The Dolphins finally looked like a real football team on Saturday night, as they pretty much demolished the expansion Houston Texans in Houston's new Reliant Stadium. This game was a reprieve for the Dolphins, who had struggled mightily in the first two games to even execute well, let alone win the games.

But on Saturday night, the Dolphins showed that they are, in fact, capable of playing at a professional level and doing it well. The most important part of the game - the first half, when the starters played - was almost all about Miami. It was a pleasure to watch.

On offense, the Dolphins' first two drives were long, sustained, consistent drives that each resulted in a touchdown. The first was 61 yards, the second was 69 yards. On each drive, the Dolphins mixed the run and the pass effectively, picking up short yardage when needed and having several long pass plays to compliment the running of Ricky Williams, who did not break any long runs, but picked up the short yardage when necessary.
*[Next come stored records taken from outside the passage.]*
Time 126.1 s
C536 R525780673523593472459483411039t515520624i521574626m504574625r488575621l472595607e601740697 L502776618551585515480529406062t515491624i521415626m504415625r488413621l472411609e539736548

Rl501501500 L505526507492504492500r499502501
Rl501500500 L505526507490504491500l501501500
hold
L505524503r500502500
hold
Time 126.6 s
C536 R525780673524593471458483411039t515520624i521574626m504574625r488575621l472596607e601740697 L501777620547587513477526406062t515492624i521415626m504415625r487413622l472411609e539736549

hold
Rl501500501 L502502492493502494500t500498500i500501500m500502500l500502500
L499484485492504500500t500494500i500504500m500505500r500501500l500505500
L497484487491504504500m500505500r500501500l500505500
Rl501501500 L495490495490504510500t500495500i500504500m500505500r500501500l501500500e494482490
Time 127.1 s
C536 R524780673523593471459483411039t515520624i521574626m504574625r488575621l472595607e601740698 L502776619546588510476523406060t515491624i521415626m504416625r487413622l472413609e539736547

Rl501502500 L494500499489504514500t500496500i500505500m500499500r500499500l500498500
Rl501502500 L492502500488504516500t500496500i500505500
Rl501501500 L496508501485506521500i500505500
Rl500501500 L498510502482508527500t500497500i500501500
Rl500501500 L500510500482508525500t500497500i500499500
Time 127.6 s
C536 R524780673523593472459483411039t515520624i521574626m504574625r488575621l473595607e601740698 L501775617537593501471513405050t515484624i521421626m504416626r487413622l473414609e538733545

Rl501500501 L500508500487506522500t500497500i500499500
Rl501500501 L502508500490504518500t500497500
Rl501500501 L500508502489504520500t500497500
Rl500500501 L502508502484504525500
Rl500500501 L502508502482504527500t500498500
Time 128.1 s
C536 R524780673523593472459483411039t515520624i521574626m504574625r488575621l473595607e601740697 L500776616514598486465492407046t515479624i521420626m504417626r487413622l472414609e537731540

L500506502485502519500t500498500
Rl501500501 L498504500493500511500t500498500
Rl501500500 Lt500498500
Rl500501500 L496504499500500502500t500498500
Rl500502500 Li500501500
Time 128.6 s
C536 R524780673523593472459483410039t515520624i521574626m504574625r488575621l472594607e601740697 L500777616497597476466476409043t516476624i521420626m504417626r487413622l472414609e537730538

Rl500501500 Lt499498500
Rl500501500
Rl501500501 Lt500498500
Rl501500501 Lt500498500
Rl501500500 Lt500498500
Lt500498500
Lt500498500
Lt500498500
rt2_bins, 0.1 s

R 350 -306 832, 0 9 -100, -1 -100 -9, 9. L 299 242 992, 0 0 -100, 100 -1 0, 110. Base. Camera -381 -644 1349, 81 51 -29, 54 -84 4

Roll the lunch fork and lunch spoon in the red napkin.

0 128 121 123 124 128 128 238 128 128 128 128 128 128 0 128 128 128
Miami's third drive ended with a Jay Fiedler interception, while the 4th drive had a 22 yard gain nullified by a penalty, killing that drive. The last Miami drive of the 1st half went 44 yards in 2 minutes, ending with an Olindo Mare' field goal after a sack on a missed block by Mark Dixon at left tackle. In retrospect, Dixon apparently got confused about his assignment, but that can be fixed.

Sidebar: The Fiedler interception was on a deep post pattern by Chris Chambers down the right side of the field. Contrary to some reports, Fiedler did have enough time to throw the ball and did not have the ball slip out of his hand. He just put the ball in the wrong place against a 2 deep zone coverage - a very bad move.

Fiedler was apparently expecting Chambers to cut shallower and cross the field more diagonally, while Chambers headed more deeply into the endzone. Coach Wannstedt said after the game that Jay made the mistake on that play and shouldn't have thrown the ball into that coverage.

The Dolphins' defense also did their part, not allowing a single first down by the Texans until midway through the 2nd quarter. In the first half, the Texans had just 29 rushing yards, 46 passing yards, 4 first downs (1 by penalty) and QB David Carr was sacked 3 times. Overall, the Dolphins' defense shut down the Texans in the first half.

Sidebar: The Texans did have a couple of occasions where their primary receiver got open deep against the Miami secondary. In one instance, David Carr hit Corey Bradford for an apparent 82 yard touchdown, only to have it called back on a penalty. On the play, Bradford got way behind the Dolphins' defensive backs and was all alone.

This is clearly the result of some mixups in coverage by the starting secondary. By all accounts, Surtain and Brock Marion were the principal guys who got beaten on this play. It's just a personal opinion, but I don't think there is any cause for concern because of this play. Surtain, Marion, Madison and Freeman will be fine in the regular season. All these guys are experienced veterans and this was just a pre-season goof.

The second half of this game was not nearly as one-sided as the first half, but Miami pulled most of their starters after the half and Houston sat theirs down after one or two series in the 3rd quarter.

The offense did a good job moving the ball, but didn't have much success getting it into the endzone, until Jamar Fletcher gave them the ball at the Houston 22 with an interception. From there, the Dolphins punched it in on a 1 yard Robert Edwards run.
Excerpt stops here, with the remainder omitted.